WordPressでのECサイトについて
WordPress(ワードプレス)は世界一のサイト制作のプラットフォームで、パッケージ(システム)は無料でカンタンにサイトを作れるため個人から大手企業(過去にもホワイトハウス)まで幅広く使用されています。そのためECサイトをWordPressで構築している方も多いです。
そんなWordPressでのECサイトの構築や運営ですが、販売規模や販売戦略においてはWordPressでECサイトを作るのはあまりおすすめしません。いくつか理由がありますが、それを簡単に書いていきたいと思います。
あくまでも自分の知識やスキルでの見解で、WordPressでECサイトを運営するメリットもあり費用は高額になりますがサポートや高品質を求めるのであればプロ(制作会社)に制作や保守を依頼できます。
それらを踏まえてECサイトの構築やサイトを運営する前の参考にしていた頂ければと思います。※また、このサイトはポートフォリオサイトでもあるので別ページで自身が『ECサイトを構築しない理由』を別途まとめて投稿します。
まずは、おすすめしないと言いつつ、メリットから……
ECサイトをWordPressで作るメリット
コストを減らせる
ECサイトにWordPressを使う最大のメリットは構築と運営にかかる費用(初期費用とランニングコスト)を最小限に抑えられることです。
WordPressは誰でも無料で利用できるオープンソースのCMS(コンテンツ・マネージメント・システム)で、ECサイトに必要なプラグインも多くのものが無料で提供(決済手数料有り)されています。
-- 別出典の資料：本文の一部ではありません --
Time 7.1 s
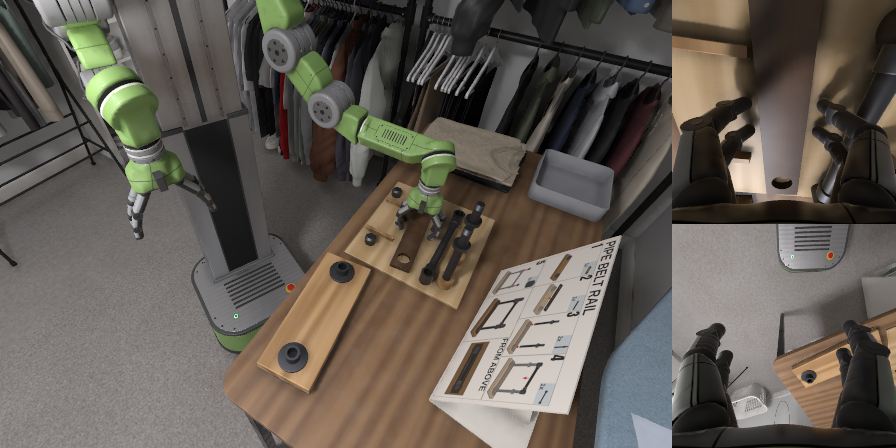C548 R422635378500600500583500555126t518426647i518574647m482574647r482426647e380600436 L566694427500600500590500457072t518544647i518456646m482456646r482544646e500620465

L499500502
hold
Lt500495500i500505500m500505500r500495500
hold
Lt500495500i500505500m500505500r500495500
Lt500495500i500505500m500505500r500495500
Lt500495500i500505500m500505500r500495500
これに対してECパッケージやネットショップサービスにはライセンス料や使用料(決済手数料含む)がかかるものも少なくありません。
ただ、無料のWordPressやプラグインを自社向けにカスタマイズを行うと費用が思った以上に掛かるケースも多々あります。しかしながら条件によってはECパッケージ(サービス)よりもWordPressを使うほうが安く抑えられるのでコストだけを考えれば十分にメリットと言えるかと思います。
デザインが豊富
WordPressを実際に利用したことのある人の多くがデザイン面の自由度の高さにメリットを感じていると言われています。WordPressにはインストールしてすぐに利用できるテーマが多数多様に存在しているので好みにあうものを選ぶだけで初心者でも簡単に制作できるためです。※ECサイト用のテーマも多々あります。
次の項目で詳しくお話しますが本来、ECサイトのコンセプト(目的)で制作されていないテーマを使うことは可能(以下、理由)です。
カスタマイズ
WordPressのテーマによっては独自のデザイン(センス)があるものや、レイアウトや配色などを柔軟に変更できる機能をもった高機能なテーマ(有料テーマが多い)ものも多々あります。WordPressのテーマはある程度サイトのコンセプト(目的)を持ったテーマが多いですが、WordPressのテーマはカスタマイズ(改変)して使うことが可能なので制作者や運営者の知識やスキルに応じてカスタマイズできます。
そのため、Webデザインに詳しい人なら既存のテーマに独自のスタイルや機能を付け加えることもできるかと思います。それ以外にサイトのイメージを他の方に伝えてアウトソーシング(外部発注)も可能です。
プログラミングのスキル(PHPなど)があれば独自の機能を追加するなどの機能的なカスタマイズも可能です。※ご自身でするのはおすすめはしませんが……ただ、簡単なことであればWordPressは非常に利用者が多いためテーマのカスタマイズに関する情報も入手しやすいです。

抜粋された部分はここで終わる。